Of the moral philosophers, almost all are either bitter censors, cold observers, or flatterers of human nature. Some of them proclaim that man is naturally good, and that his vices are solely due to the bad institutions of society. Some, again, regard self-interest and self-esteem as the only springs of human actions. Others describe the errors and foibles of man with a careful sagacity, and yet a sagacity that does not indispose them to jeer and mock at them, as if they were actors in a drama, both amused themselves and amusing the spectators. How different the regard and the sentiment of Jesus when contemplating man: how serious that regard! how profound, how pregnant with effect that sentiment! No illusion, no indifference with respect to the nature of man; full, he knows it to be, of evil and at the same time of good; inclined to revolt against the moral law, at the same time that it is not incapable of obeying it; he sees in man the original sin, source of the troubles and of the perils of his soul: he does not regard the evil as incurable; he contemplates it with an emotion at once severe and tender, and he attacks it with a resolution superior to every discouragement, and prepared for every sacrifice. Why should I not simply employ Christian terms, the most genuine of any, as well as the most impressive? Jesus lays bare the sin without reserve, and without reserve devotes himself to the sinner's salvation. What philosopher ever comprehended man so well, and loved him so well, even whilst judging him so freely and so austerely?

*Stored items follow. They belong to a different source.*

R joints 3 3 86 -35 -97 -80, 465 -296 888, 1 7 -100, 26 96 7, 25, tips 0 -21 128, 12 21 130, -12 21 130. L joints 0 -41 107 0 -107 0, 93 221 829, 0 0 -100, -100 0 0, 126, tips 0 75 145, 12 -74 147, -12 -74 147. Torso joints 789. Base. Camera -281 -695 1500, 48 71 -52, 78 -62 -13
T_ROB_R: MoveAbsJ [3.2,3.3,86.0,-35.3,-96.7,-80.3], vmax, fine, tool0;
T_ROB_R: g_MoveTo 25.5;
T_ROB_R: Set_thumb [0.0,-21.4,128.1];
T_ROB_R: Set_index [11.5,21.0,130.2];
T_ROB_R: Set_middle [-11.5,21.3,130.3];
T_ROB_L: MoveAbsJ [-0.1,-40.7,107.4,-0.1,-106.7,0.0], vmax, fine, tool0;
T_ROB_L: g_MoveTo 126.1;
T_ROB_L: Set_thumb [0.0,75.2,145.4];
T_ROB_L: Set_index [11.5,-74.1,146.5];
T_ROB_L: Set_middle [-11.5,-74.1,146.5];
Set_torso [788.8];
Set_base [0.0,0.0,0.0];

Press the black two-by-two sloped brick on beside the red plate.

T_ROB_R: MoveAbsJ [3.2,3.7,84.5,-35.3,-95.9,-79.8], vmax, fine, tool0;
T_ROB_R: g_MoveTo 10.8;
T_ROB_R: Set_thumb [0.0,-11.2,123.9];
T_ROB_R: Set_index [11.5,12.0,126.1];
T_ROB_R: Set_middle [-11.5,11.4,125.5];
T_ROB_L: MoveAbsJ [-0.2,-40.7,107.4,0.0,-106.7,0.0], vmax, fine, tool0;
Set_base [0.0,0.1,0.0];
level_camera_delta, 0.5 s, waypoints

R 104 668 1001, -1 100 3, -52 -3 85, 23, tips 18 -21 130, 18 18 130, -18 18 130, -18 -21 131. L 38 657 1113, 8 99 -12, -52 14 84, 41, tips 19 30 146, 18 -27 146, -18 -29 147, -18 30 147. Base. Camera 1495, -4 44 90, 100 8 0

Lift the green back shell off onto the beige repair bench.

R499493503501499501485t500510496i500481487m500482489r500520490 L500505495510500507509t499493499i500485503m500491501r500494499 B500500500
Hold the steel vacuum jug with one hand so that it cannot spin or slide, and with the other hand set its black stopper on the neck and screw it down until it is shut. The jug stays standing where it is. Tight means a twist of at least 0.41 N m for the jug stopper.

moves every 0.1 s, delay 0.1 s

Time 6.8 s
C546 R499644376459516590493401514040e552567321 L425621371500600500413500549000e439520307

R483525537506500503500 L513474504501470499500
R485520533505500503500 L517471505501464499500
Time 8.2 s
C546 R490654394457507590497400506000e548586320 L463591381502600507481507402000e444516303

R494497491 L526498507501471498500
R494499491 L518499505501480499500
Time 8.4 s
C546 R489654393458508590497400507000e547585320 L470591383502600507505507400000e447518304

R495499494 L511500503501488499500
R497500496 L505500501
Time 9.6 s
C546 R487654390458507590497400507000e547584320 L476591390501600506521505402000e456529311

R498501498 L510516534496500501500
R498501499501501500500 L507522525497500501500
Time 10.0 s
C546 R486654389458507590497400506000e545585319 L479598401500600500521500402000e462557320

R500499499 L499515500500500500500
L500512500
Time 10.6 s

Jesus does not occupy himself less with man's futurity than with man's nature. At the same time that he lays down, in all its rigour, the principle of the moral law, the pure accomplishment of duty, he forgets not that man has need of happiness, and thirsts after happiness, after a happiness pure and lasting; he opens to virtue the prospect of its attainment, he holds out a hope, foreign to all worldly objects, hope of an ideal happiness inaccessible to the curiosity of man's mind, but apt to satisfy the aspirations of his soul, and not, as it were, a conquest to be effected by merit, nor the acquittal of a debt, but a recompense to be accorded to the virtuous efforts of man by the equitable benevolence of God. The Christian Religion, at the same time that it compels man during this life to constant and laborious exertion, has in store for him, if only he labour in accordance to the law, "the kingdom of God" and "the promises of eternal life."

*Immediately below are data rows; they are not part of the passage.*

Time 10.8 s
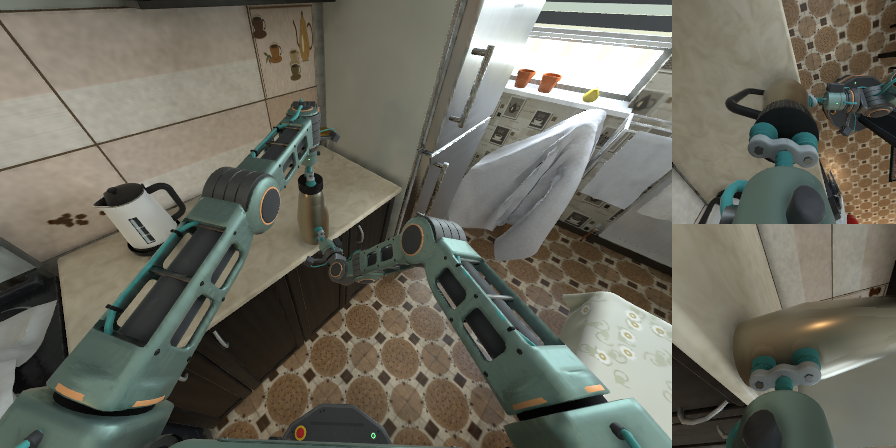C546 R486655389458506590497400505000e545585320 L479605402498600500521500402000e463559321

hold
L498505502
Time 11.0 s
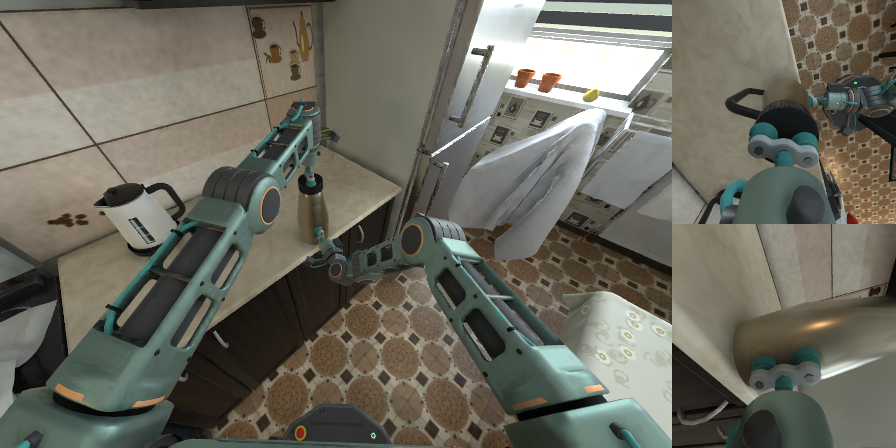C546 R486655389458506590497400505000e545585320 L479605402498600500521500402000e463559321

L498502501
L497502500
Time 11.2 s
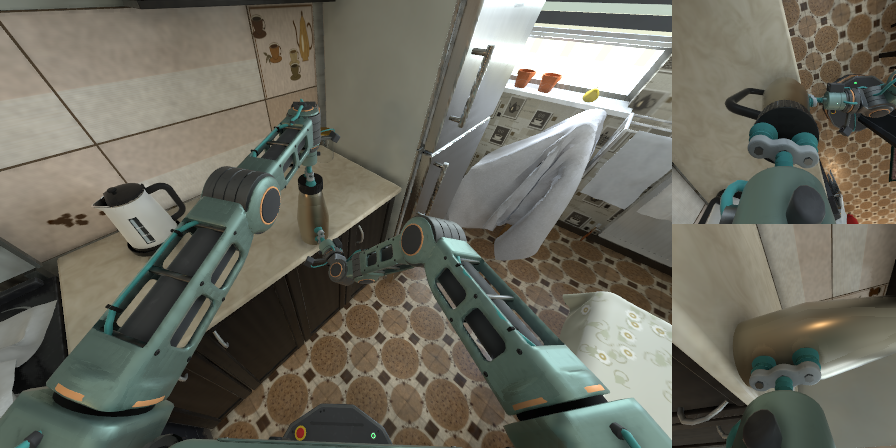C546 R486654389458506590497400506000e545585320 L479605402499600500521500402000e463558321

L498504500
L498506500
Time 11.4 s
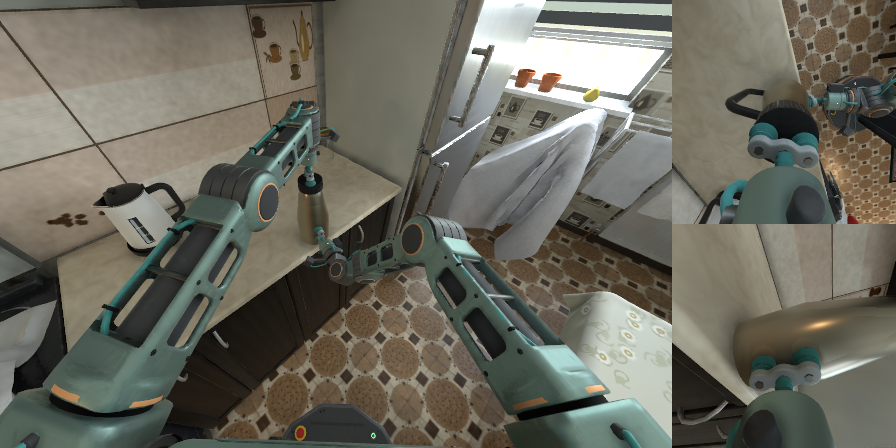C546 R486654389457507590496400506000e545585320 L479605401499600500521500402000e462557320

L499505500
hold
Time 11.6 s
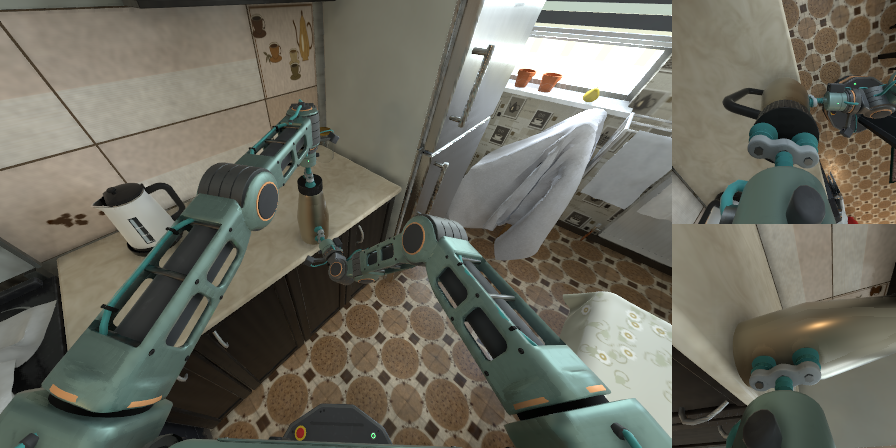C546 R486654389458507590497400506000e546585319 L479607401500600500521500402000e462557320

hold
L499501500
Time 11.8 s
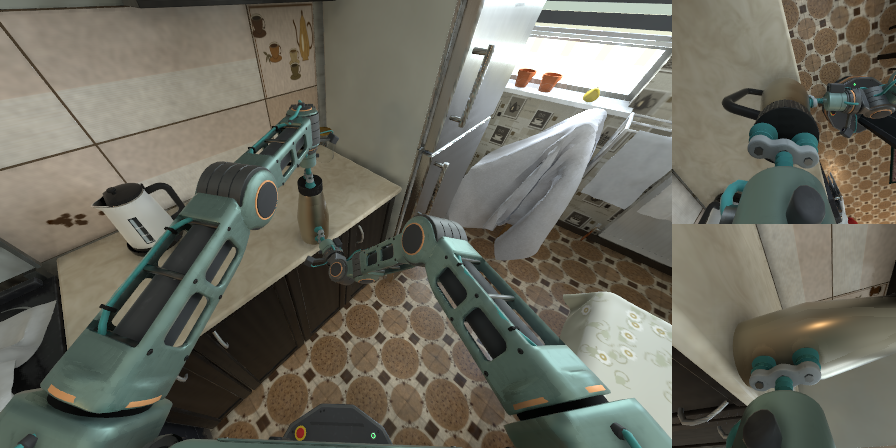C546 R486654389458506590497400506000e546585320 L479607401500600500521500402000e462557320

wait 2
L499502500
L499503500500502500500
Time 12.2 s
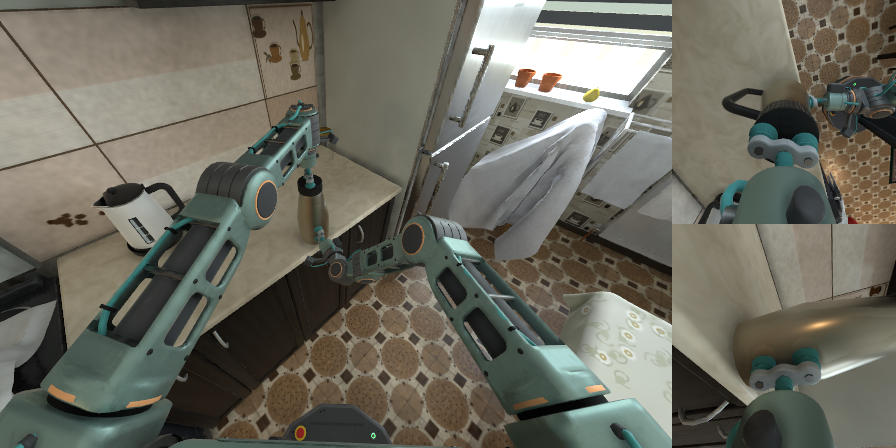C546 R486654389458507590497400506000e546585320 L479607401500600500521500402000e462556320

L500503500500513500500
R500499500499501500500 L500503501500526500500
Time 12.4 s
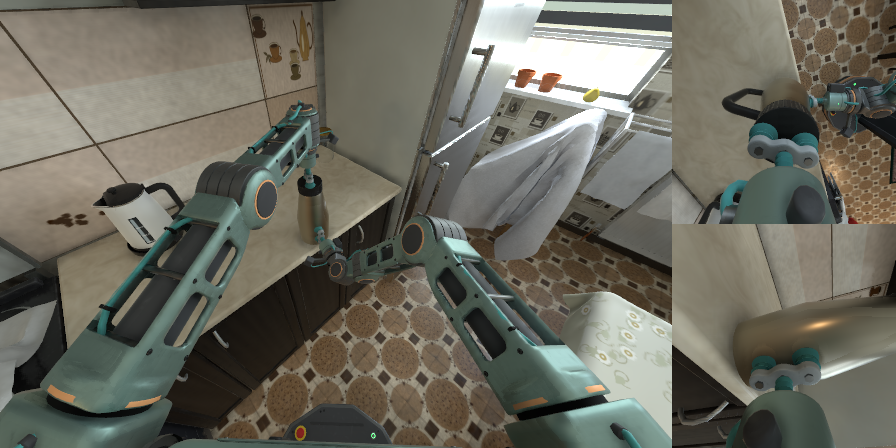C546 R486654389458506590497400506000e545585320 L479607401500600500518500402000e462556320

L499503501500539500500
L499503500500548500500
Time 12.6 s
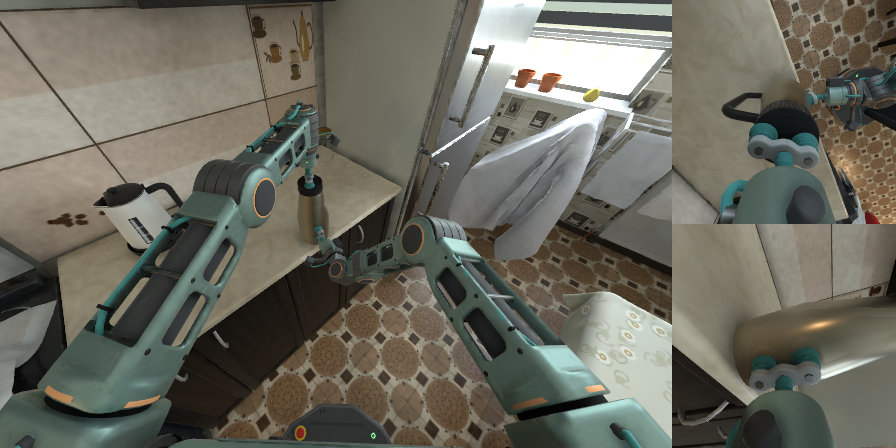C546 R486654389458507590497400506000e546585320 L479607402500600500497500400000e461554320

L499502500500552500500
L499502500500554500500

Thus, Jesus knows human nature entirely, and satisfies it; he keeps simultaneously in view man's duties and his necessities, his weaknesses and his merits. He does not allow the curtain to fall upon the rude scenes of life, and the sad spectacles of the world, without any dénouement. He has a prospect, and a futurity, and a satisfaction for man, superior to his trials, and superior to his disappointments. In what manner does Jesus attain this result? How does he touch all the chords of man's soul, and respond to all its appeals? By the intimate union of morality with religion, of the moral law with moral responsibility: sole view, complete at once and definitive, of the nature and destiny of humanity; sole efficacious solution of the problems which weigh upon the thought and life of man!